Bubba Watson, vainqueur avec la manière dimanche du Masters d'Augusta, pratique un style de jeu à l'instinct qui tranche avec l'académisme et la prudence de certains de ses pairs.
"Mon caddie a toujours appelé ça +Bubba golf+, c'est mon jeu, celui que j'aime", a dit l'Américain de 33 ans après son premier titre du Grand Chelem.
Comme le regretté champion espagnol Severiano Ballesteros ou l'attachant Phil "Lefty" Mickelson, gaucher comme lui, Watson a le don de se mettre dans des situations impossibles et de s'en sortir par on ne sait quel miracle.
Le monde a eu un aperçu de ce golf +made in Bubba+ lors du deuxième et dernier trou du play-off qui l'a opposé au Sud-Africain Louis Oosthuizen.
Muni de son driver rose fluo, Watson a balancé son coup de départ à droite dans les arbres, sacrifiant presque ses chances de victoire. Heureusement pour lui, Oosthuizen n'a pas beaucoup mieux drivé et son approche est ensuite allée s'échouer en bas du green, laissant à Watson un mince espoir.
Alors que sa balle était posée sur un tapis d'aiguilles de pins dans les bois et que sa vue du green était bloquée par les hauts pins de Georgie, l'Américain a utilisé une percée entre les arbres et tapé un fer avec un effet gauche-droite (hook) déroutant pour trouver le green dans une immense clameur.
Un zest de folie, une once de magie et le tour était joué: Watson entrait dans la légende du Masters. Bubba golf !

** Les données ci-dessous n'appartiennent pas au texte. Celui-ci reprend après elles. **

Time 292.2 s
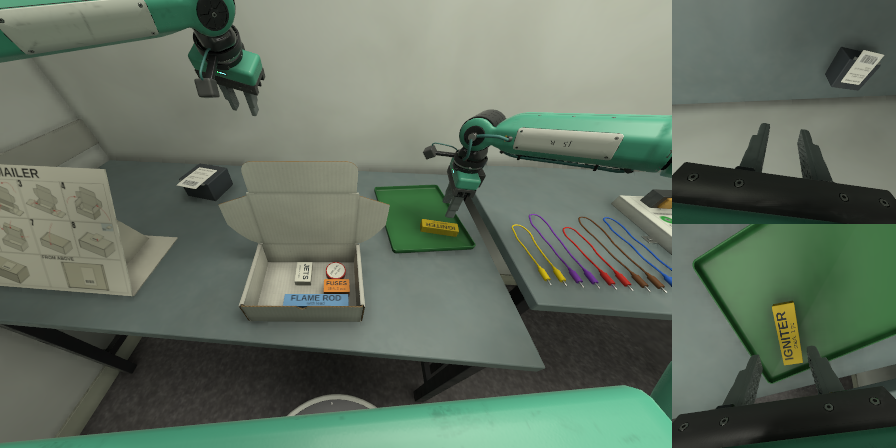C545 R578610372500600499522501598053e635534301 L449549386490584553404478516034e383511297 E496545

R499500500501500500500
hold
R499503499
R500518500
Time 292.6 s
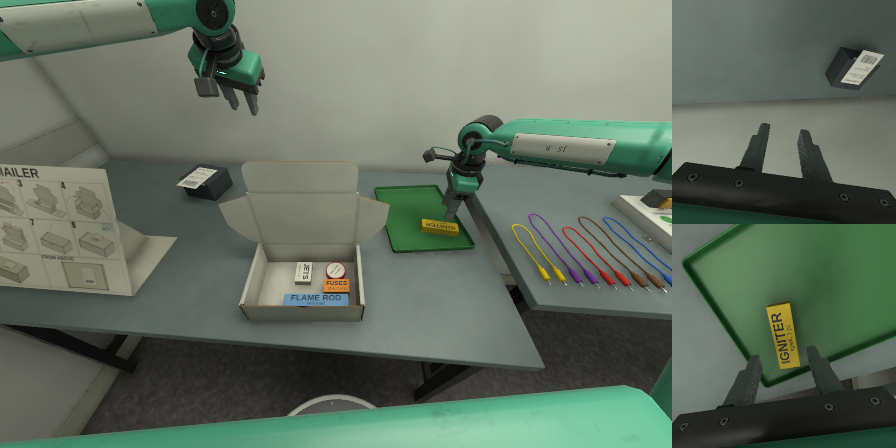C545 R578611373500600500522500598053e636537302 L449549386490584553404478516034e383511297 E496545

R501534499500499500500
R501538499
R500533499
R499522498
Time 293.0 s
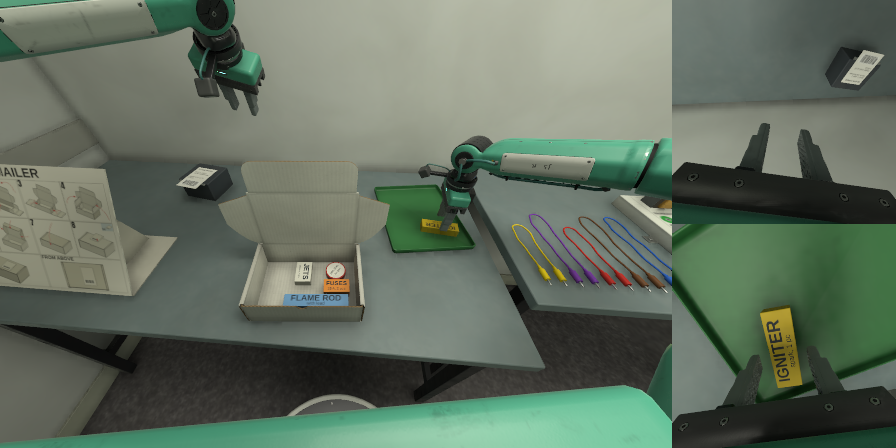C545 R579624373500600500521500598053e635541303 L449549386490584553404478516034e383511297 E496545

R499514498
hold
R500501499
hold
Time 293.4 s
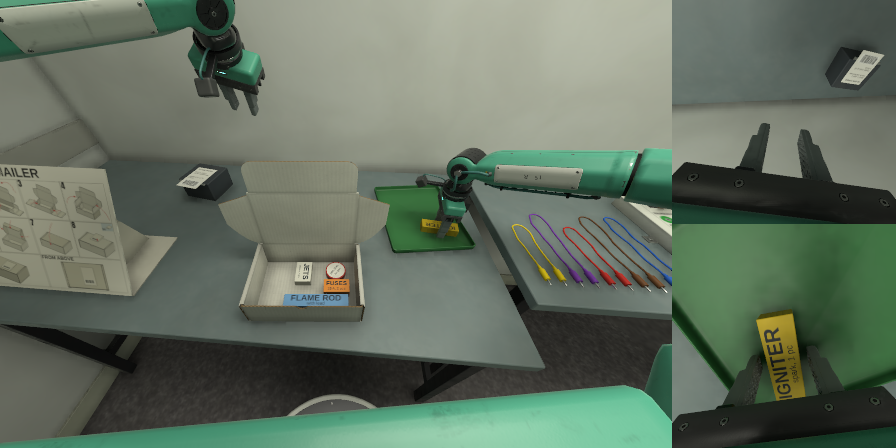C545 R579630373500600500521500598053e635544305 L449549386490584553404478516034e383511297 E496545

"J'ai vu un espace entre les arbres, je suis plutôt bon pour les +hook+" a-t-il dit avec un naturel désarmant, ajoutant qu'avec son jeu risque-tout, il avait "l'habitude de se retrouver dans les bois ou dans le rough".
Après un pitch mal assuré, Oosthuizen a dû se contenter d'un bogey sur ce par 4 et Watson a eu deux putts pour finir dans le par et enfiler la prestigieuse veste verte de membre du Augusta National Golf Club.
"Toujours à l'attaque", tel est le credo de Watson, qui a appris à jouer avec son père, pas avec un instructeur ou un ancien pro. "Je n'aime pas chercher le milieu des greens. Je veux frapper le coup incroyable. Qui n'aime pas ça ? C'est pour ça qu'on joue au golf, pour sortir ce coup stupéfiant."
Club en mains, l'imagination de ce natif de Floride, sudiste pur jus, n'est jamais passé inaperçue. Tiger Woods, très décevant à Augusta (40e ex aequo), lui a rendu hommage, laissant entendre que ses dons d'amuseur dépassaient aussi le cadre du parcours. "Félicitations @bubbawatson. Créativité fantastique. Est-ce que le dîner des champions sera aussi créatif l'an prochain ?", a écrit Woods sur le réseau social Twitter à propos du repas qui depuis soixante ans précède chaque Masters et dont le menu est choisi par le champion sortant.
"Je joue juste au golf, a souligné le décontracté Watson. J'essaie juste de m'amuser et de faire l'idiot."
En larmes après sa victoire, il a été submergé par l'émotion. Pas l'énergie négative qui lui a parfois joué de vilains tours sur les parcours dans le passé mais un trop-plein d'images positives, celle de son papa-mentor, décédé d'un cancer en 2010, et qui l'a "regardé depuis le paradis" ou de son premier enfant, adopté fin mars à l'âge d'un mois après quatre ans d'attente.
Le petit Caleb attend son père en Floride, veillé par sa maman, une ancienne joueuse professionnelle de basket-ball rencontrée à l'Université de Georgie.
"Je n'ai toujours pas changé une couche", avoue Watson. Rien de plus facile pour un homme qui se sert parfois d'un club comme d'une baguette magique.